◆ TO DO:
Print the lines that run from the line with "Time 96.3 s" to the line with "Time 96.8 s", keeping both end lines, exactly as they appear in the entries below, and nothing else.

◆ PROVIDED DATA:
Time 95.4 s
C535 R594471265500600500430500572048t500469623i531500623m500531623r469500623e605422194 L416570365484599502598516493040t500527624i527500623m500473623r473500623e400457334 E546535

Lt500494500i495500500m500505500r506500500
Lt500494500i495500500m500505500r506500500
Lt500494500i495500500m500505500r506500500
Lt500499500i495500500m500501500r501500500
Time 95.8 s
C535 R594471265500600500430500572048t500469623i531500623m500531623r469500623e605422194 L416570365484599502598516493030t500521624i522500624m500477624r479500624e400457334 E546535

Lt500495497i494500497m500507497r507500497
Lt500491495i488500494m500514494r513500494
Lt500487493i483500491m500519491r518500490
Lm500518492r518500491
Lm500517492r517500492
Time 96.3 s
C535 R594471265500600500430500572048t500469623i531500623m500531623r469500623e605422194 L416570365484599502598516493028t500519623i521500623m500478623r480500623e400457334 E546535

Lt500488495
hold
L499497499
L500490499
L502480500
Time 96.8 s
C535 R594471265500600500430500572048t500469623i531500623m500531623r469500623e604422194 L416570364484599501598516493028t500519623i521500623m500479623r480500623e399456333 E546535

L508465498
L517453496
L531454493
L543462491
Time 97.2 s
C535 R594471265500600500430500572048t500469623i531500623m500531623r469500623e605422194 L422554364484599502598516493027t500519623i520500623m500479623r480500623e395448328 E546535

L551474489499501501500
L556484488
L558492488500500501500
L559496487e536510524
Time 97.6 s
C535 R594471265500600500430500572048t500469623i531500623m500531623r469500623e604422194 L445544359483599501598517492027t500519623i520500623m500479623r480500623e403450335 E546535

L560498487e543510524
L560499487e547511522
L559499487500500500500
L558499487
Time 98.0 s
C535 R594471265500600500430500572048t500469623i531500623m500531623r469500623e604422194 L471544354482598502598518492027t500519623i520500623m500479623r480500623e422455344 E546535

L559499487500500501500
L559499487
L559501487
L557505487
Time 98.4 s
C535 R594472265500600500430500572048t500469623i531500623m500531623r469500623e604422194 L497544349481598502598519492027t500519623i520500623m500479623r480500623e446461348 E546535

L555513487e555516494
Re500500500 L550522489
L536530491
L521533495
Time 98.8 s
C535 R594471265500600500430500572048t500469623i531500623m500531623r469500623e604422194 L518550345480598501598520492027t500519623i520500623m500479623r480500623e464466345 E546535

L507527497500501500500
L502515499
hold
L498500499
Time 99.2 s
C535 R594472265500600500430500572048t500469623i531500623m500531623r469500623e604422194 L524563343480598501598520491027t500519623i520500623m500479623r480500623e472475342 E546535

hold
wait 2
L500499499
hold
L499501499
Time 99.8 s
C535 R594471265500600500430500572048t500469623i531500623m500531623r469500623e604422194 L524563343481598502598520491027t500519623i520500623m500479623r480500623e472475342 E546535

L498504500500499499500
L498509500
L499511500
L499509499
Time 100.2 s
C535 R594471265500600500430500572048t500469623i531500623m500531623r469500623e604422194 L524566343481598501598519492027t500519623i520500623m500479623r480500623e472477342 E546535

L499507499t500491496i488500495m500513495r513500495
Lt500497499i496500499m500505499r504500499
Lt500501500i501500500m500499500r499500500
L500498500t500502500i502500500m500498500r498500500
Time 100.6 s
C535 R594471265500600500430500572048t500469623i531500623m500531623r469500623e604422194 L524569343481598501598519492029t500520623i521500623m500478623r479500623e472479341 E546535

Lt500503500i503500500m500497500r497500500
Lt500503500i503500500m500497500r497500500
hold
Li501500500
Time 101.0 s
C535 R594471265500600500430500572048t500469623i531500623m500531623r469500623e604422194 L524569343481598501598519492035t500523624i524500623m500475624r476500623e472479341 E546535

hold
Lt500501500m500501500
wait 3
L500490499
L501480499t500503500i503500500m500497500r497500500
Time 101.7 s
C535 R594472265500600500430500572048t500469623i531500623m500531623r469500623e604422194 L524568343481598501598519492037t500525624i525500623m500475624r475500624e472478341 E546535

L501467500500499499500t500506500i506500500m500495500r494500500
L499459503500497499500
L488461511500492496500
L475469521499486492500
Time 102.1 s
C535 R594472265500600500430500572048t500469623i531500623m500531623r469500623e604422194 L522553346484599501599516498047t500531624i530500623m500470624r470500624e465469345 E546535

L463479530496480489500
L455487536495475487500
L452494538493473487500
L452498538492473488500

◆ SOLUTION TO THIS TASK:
Time 96.3 s
C535 R594471265500600500430500572048t500469623i531500623m500531623r469500623e605422194 L416570365484599502598516493028t500519623i521500623m500478623r480500623e400457334 E546535

Lt500488495
hold
L499497499
L500490499
L502480500
Time 96.8 s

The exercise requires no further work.